Licensing options appear to have become more open following the blog post. In the 100 days prior, only 13.7% of preprints were CC BY (the only open license of the bunch). However, over the next 100 days, 21.1% of preprints were CC BY. While the effect size is not huge, the difference is highly significant (p = 1.67 × 10-8). Assuming licensing choices would have remained constant absent the blog post, the post resulted in 151 additional CC BY preprints in the 100 days following its release.

The increase in CC BY licensing appears to correspond to a decrease in CC BY-NC-ND licensing, which declined in prevalence from 39.2% to 33.2%. Overall, CC BY and CC BY-NC increased in prevalence, while CC BY-NC-ND, CC BY-ND, and no license decreased in prevalence. All of these changes were significant at p < 0.01 besides the proportion of unlicensed preprints. Unfortunately, the prevalence of unlicensed preprints remained at ~30%. Unlicensed preprints represent a major concern for the reusability and archivability of the scientific record.

Motivations

In the comments for my blog post, I mentioned that bioRxiv should switch the order of their license selector to display open licenses first. As Jessica Polka pointed out on March 21, 2017, bioRxiv adopted this suggestion at an unknown date following the blog post:

It looks like bioRxiv has reversed the order of licenses! Would love to know when this happened and if it has caused any change in license choice.
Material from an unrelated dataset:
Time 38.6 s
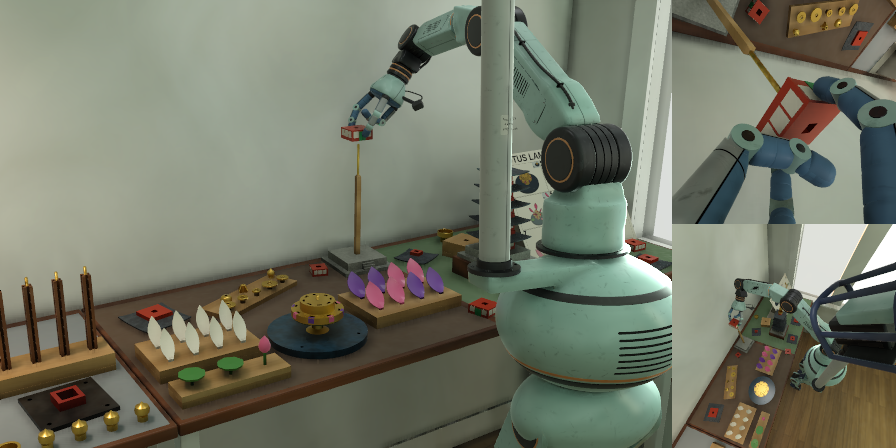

Thanks Jessica for motivating this analysis! #ASAPBio

Limitations

This analysis does not take into account changes to the composition of subjects or authors submitting preprints. Such relative changes could confound this analysis — for example, if preprints gained popularity in more open-minded subject areas relative to close-minded subject areas.